Thursday, August 8, 2013

Are Words Enough?

My Aunt Julie passed away this week. We are headed to St. Louis for the funeral tomorrow. When I think of her I think about her big smile, big heart and big laugh - all great qualities.
Paul & Julie were married in 1990. Here I am with my mom at the reception. (I forgot to say how beautiful Julie was, inside and out. This picture doesn't do her justice, but does display her signature "big hair".)[/caption]
Since I got the news, I cannot think of the right words to say to my uncle and my cousins. I'm not sure that I can convey all of my feelings in a fashion that makes any sense. If I were in their shoes, I would be a hot mess. Even now as I'm typing this, I'm a hot mess.
In my opinion, my cousins Corbin and Elaina are very similar to my brother and me. They too are four years apart, have similar interests and seem to get along really well. They are both hipster-types (sorry for incorrectly categorizing), who are into punk-ish music and unfortunately nearly everything I know about them comes from Facebook. But like I said on Facebook - I think they're the cat's meow.
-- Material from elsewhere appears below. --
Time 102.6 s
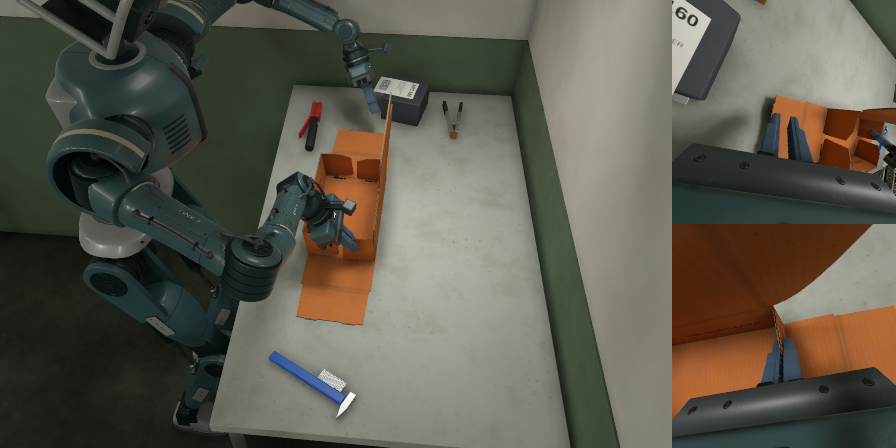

Because I see so many similarities between Corbin/Elaina and Joe/me, I am stressing over saying the right thing. I hope that whatever words I do say tomorrow are comforting and somewhat intelligent.
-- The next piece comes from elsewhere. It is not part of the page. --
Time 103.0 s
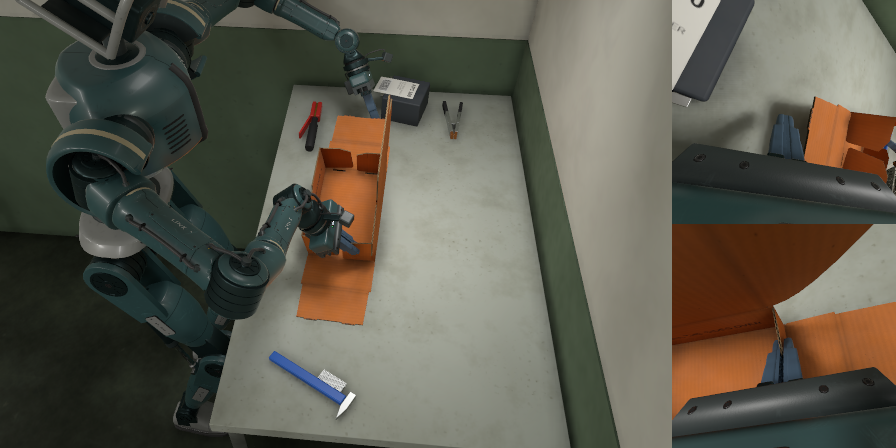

Corbin is a public relations student at UNC-Charlotte, and is quietly witty. He is a phenomenal writer; I read his blogs and stories and other posts diligently. (Sorry if that's creepy??) While some of his work is above my head, I admire his writing. After his mom died, he wrote this wonderful blog about her and how she'll fit in wonderfully in heaven.
In the blog, Corbin says - "Despite being insecure about never graduating from college and lacking confidence in her “smartness” — a trait that’s grossly overrated — Mom spent her time comforting the scared, depressed and worried. Julie Kofron Peters truly gave more more than she took.
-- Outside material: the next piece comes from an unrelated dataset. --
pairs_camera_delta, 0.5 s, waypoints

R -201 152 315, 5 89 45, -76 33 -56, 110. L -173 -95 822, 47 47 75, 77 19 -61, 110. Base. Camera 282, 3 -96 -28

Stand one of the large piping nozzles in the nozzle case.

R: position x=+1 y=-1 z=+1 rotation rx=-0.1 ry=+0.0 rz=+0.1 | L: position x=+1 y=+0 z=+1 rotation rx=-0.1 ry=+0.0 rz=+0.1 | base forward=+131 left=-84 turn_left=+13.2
She’ll never get to hold her grandchildren or watch Elaina and I walk down the aisle. And she won’t get to enjoy retirement with Dad or sip the glass of wine in Tuscany she always wanted. But she can leave the Earth knowing she paid some of the “smartest” people she encountered a lesson in the most valuable human trait: empathy."

Corbin, Elaina & Paul are so strong, and the stories and memories of my aunt are truly heartwarming. Aunt Julie was as open, welcoming and loving as everyone says; I am lucky to have known her.
Truthfully, I can't compete with words as powerful as those above, and I would never want to. When I get to St. Louis tomorrow, I'm going to hug the people that matter to me ... my family. I think that might be more important than the probably teary words I'll say.